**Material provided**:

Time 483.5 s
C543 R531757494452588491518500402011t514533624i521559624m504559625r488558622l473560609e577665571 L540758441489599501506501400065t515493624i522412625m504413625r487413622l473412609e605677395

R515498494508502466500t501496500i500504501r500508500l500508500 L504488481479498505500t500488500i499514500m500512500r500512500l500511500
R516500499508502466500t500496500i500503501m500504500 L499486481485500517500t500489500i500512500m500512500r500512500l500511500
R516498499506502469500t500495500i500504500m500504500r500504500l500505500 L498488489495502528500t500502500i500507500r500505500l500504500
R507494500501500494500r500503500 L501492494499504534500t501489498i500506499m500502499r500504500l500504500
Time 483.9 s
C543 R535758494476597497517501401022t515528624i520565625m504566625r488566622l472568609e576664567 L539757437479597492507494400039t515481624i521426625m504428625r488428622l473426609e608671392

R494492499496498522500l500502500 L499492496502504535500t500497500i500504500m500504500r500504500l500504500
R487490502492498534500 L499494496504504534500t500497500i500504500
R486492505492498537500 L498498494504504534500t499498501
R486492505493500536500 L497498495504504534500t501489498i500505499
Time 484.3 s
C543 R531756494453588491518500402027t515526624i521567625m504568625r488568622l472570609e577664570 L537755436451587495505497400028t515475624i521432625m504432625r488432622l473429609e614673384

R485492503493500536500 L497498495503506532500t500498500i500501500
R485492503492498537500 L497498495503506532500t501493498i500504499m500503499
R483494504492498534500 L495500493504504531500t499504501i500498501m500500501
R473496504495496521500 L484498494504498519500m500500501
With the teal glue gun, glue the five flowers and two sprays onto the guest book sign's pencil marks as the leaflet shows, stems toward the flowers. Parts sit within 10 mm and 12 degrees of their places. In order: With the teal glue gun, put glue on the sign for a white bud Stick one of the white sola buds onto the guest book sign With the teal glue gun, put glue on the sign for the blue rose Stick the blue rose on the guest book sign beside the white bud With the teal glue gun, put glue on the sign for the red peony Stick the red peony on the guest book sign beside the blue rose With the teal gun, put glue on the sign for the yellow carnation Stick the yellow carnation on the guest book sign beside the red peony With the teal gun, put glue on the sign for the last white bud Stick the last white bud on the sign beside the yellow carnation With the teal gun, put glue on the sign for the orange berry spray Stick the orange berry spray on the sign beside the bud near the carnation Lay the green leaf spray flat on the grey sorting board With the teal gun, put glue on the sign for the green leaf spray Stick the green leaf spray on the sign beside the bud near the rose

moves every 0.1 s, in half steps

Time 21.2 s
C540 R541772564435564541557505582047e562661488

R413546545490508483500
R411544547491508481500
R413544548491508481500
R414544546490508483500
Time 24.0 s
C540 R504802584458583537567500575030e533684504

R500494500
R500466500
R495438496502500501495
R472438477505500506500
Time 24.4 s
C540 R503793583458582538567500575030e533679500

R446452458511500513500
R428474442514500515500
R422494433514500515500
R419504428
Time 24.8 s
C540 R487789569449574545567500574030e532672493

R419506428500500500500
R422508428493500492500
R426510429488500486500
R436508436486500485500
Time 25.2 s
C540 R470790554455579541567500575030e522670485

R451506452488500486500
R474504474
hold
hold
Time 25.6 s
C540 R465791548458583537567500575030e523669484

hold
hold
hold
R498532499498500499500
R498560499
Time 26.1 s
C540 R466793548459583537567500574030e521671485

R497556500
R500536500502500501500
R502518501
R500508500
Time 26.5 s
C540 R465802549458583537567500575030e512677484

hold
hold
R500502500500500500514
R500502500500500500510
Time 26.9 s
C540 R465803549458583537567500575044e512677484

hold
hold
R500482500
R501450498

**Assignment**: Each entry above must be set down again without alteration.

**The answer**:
Time 483.5 s
C543 R531757494452588491518500402011t514533624i521559624m504559625r488558622l473560609e577665571 L540758441489599501506501400065t515493624i522412625m504413625r487413622l473412609e605677395

R515498494508502466500t501496500i500504501r500508500l500508500 L504488481479498505500t500488500i499514500m500512500r500512500l500511500
R516500499508502466500t500496500i500503501m500504500 L499486481485500517500t500489500i500512500m500512500r500512500l500511500
R516498499506502469500t500495500i500504500m500504500r500504500l500505500 L498488489495502528500t500502500i500507500r500505500l500504500
R507494500501500494500r500503500 L501492494499504534500t501489498i500506499m500502499r500504500l500504500
Time 483.9 s
C543 R535758494476597497517501401022t515528624i520565625m504566625r488566622l472568609e576664567 L539757437479597492507494400039t515481624i521426625m504428625r488428622l473426609e608671392

R494492499496498522500l500502500 L499492496502504535500t500497500i500504500m500504500r500504500l500504500
R487490502492498534500 L499494496504504534500t500497500i500504500
R486492505492498537500 L498498494504504534500t499498501
R486492505493500536500 L497498495504504534500t501489498i500505499
Time 484.3 s
C543 R531756494453588491518500402027t515526624i521567625m504568625r488568622l472570609e577664570 L537755436451587495505497400028t515475624i521432625m504432625r488432622l473429609e614673384

R485492503493500536500 L497498495503506532500t500498500i500501500
R485492503492498537500 L497498495503506532500t501493498i500504499m500503499
R483494504492498534500 L495500493504504531500t499504501i500498501m500500501
R473496504495496521500 L484498494504498519500m500500501
With the teal glue gun, glue the five flowers and two sprays onto the guest book sign's pencil marks as the leaflet shows, stems toward the flowers. Parts sit within 10 mm and 12 degrees of their places. In order: With the teal glue gun, put glue on the sign for a white bud Stick one of the white sola buds onto the guest book sign With the teal glue gun, put glue on the sign for the blue rose Stick the blue rose on the guest book sign beside the white bud With the teal glue gun, put glue on the sign for the red peony Stick the red peony on the guest book sign beside the blue rose With the teal gun, put glue on the sign for the yellow carnation Stick the yellow carnation on the guest book sign beside the red peony With the teal gun, put glue on the sign for the last white bud Stick the last white bud on the sign beside the yellow carnation With the teal gun, put glue on the sign for the orange berry spray Stick the orange berry spray on the sign beside the bud near the carnation Lay the green leaf spray flat on the grey sorting board With the teal gun, put glue on the sign for the green leaf spray Stick the green leaf spray on the sign beside the bud near the rose

moves every 0.1 s, in half steps

Time 21.2 s
C540 R541772564435564541557505582047e562661488

R413546545490508483500
R411544547491508481500
R413544548491508481500
R414544546490508483500
Time 24.0 s
C540 R504802584458583537567500575030e533684504

R500494500
R500466500
R495438496502500501495
R472438477505500506500
Time 24.4 s
C540 R503793583458582538567500575030e533679500

R446452458511500513500
R428474442514500515500
R422494433514500515500
R419504428
Time 24.8 s
C540 R487789569449574545567500574030e532672493

R419506428500500500500
R422508428493500492500
R426510429488500486500
R436508436486500485500
Time 25.2 s
C540 R470790554455579541567500575030e522670485

R451506452488500486500
R474504474
hold
hold
Time 25.6 s
C540 R465791548458583537567500575030e523669484

hold
hold
hold
R498532499498500499500
R498560499
Time 26.1 s
C540 R466793548459583537567500574030e521671485

R497556500
R500536500502500501500
R502518501
R500508500
Time 26.5 s
C540 R465802549458583537567500575030e512677484

hold
hold
R500502500500500500514
R500502500500500500510
Time 26.9 s
C540 R465803549458583537567500575044e512677484

hold
hold
R500482500
R501450498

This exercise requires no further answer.